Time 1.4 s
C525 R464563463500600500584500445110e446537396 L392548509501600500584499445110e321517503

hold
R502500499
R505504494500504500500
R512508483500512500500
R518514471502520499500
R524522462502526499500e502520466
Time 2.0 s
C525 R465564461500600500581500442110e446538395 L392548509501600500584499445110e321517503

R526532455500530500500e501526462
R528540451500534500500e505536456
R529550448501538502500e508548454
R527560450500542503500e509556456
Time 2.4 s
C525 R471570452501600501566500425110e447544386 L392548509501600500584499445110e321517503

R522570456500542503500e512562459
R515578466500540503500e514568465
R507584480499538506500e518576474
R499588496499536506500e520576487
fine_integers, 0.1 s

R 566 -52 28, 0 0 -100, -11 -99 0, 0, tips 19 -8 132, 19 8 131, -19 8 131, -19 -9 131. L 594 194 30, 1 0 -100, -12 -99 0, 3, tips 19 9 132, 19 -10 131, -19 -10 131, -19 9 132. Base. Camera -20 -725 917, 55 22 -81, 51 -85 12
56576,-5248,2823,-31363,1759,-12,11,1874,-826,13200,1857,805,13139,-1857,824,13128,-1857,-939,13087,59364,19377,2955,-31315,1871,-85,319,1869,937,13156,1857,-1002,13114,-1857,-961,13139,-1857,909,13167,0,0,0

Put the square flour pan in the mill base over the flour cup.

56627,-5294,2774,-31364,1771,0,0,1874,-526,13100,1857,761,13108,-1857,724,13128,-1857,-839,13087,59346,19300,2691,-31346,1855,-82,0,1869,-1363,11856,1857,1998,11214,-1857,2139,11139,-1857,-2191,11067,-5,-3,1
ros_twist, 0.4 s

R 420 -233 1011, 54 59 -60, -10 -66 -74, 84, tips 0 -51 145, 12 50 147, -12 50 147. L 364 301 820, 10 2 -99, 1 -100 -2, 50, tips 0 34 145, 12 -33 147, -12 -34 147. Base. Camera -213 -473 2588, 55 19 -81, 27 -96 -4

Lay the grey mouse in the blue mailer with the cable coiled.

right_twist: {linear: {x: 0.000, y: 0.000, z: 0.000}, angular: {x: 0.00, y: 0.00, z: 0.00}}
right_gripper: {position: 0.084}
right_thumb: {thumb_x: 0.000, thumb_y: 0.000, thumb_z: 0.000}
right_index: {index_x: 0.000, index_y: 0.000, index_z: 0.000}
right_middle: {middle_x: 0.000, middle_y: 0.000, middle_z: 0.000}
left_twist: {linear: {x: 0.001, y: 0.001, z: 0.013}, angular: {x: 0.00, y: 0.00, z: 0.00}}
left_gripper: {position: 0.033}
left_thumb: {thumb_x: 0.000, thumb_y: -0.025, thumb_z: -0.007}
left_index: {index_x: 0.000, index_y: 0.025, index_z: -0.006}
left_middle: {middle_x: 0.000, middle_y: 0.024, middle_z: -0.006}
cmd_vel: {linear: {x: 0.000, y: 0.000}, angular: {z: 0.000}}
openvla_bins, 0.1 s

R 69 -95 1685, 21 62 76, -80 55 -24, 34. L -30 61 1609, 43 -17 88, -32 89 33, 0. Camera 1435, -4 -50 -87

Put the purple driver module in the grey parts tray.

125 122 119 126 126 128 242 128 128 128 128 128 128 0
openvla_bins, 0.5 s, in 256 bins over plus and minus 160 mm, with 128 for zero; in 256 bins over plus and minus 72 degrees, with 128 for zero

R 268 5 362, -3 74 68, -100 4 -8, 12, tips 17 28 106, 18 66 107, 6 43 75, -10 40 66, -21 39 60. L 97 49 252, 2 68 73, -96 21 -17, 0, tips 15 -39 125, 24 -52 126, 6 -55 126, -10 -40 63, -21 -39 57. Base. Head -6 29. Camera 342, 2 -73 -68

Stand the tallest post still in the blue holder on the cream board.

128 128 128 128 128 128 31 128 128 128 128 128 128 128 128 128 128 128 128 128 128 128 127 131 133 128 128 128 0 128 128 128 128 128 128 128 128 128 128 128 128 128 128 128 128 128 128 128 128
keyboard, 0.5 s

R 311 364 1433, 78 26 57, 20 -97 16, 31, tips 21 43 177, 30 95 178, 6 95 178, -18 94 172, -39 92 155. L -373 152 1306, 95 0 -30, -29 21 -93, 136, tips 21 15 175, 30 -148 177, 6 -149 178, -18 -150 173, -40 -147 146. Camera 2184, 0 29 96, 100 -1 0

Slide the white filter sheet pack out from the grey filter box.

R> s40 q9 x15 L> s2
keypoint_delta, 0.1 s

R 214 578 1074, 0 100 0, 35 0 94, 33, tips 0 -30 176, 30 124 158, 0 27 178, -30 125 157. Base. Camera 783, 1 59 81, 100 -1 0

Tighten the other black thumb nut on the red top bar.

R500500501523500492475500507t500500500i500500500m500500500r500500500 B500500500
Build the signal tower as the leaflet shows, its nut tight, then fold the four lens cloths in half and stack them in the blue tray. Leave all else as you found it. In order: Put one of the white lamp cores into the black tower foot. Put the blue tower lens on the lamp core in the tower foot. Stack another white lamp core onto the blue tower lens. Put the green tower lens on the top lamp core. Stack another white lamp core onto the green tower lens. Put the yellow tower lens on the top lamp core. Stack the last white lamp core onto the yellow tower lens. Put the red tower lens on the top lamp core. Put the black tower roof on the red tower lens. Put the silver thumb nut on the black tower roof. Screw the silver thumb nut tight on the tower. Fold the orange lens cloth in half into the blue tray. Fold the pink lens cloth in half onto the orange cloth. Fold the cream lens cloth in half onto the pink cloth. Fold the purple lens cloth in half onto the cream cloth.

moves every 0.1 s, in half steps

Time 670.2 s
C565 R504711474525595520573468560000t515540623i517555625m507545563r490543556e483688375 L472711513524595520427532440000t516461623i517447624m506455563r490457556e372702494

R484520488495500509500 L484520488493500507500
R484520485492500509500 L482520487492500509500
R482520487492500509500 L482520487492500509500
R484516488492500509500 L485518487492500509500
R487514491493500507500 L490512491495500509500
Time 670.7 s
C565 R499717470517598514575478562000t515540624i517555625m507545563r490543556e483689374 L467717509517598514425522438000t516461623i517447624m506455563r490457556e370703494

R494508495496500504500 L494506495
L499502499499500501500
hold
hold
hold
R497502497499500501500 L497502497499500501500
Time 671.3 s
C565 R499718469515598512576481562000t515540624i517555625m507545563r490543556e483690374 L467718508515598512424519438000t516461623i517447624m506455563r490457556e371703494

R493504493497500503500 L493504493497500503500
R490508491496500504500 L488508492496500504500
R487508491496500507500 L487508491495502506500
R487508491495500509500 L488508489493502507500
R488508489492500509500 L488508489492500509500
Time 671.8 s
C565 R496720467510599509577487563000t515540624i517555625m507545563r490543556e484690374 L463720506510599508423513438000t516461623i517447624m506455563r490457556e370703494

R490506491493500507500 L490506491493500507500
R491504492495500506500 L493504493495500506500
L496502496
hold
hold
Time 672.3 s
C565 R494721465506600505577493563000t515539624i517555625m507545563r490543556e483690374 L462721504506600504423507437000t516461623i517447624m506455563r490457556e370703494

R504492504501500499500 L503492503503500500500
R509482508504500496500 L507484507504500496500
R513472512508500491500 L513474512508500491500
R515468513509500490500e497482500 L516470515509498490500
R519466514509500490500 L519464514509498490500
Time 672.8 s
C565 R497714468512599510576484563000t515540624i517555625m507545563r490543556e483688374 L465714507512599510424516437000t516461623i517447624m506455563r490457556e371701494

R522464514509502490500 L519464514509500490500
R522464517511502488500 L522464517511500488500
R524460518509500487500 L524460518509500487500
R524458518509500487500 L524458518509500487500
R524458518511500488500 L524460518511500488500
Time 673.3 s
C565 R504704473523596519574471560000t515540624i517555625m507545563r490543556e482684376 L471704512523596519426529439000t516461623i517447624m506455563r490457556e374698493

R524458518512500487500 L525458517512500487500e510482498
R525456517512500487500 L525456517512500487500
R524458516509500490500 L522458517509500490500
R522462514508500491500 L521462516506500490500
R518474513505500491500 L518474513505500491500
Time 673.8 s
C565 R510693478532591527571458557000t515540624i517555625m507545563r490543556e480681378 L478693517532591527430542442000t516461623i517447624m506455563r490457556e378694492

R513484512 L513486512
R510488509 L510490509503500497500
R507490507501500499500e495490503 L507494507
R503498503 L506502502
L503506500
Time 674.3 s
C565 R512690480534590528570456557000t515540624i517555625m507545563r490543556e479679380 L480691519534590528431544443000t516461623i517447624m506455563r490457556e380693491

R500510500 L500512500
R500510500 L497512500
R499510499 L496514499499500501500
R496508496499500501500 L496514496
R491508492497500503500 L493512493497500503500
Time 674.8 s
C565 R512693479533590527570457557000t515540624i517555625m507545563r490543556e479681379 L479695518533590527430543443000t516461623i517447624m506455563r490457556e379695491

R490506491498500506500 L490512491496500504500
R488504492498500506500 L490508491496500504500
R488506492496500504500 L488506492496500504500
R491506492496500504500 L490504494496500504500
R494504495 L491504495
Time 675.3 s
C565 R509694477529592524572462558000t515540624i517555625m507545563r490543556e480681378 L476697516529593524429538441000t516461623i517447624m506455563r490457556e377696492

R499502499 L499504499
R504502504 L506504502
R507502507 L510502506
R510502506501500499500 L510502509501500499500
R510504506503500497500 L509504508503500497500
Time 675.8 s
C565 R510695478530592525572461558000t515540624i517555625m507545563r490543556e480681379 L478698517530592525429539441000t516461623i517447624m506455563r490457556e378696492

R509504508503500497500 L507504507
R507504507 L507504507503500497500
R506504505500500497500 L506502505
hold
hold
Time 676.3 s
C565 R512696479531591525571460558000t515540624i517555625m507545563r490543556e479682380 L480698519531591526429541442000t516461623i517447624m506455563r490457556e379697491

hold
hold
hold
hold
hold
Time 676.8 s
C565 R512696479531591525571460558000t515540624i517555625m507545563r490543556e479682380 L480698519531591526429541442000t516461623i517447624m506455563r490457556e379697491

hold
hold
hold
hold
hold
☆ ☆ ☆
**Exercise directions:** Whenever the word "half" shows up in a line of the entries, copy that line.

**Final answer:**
Build the signal tower as the leaflet shows, its nut tight, then fold the four lens cloths in half and stack them in the blue tray. Leave all else as you found it. In order: Put one of the white lamp cores into the black tower foot. Put the blue tower lens on the lamp core in the tower foot. Stack another white lamp core onto the blue tower lens. Put the green tower lens on the top lamp core. Stack another white lamp core onto the green tower lens. Put the yellow tower lens on the top lamp core. Stack the last white lamp core onto the yellow tower lens. Put the red tower lens on the top lamp core. Put the black tower roof on the red tower lens. Put the silver thumb nut on the black tower roof. Screw the silver thumb nut tight on the tower. Fold the orange lens cloth in half into the blue tray. Fold the pink lens cloth in half onto the orange cloth. Fold the cream lens cloth in half onto the pink cloth. Fold the purple lens cloth in half onto the cream cloth.
moves every 0.1 s, in half steps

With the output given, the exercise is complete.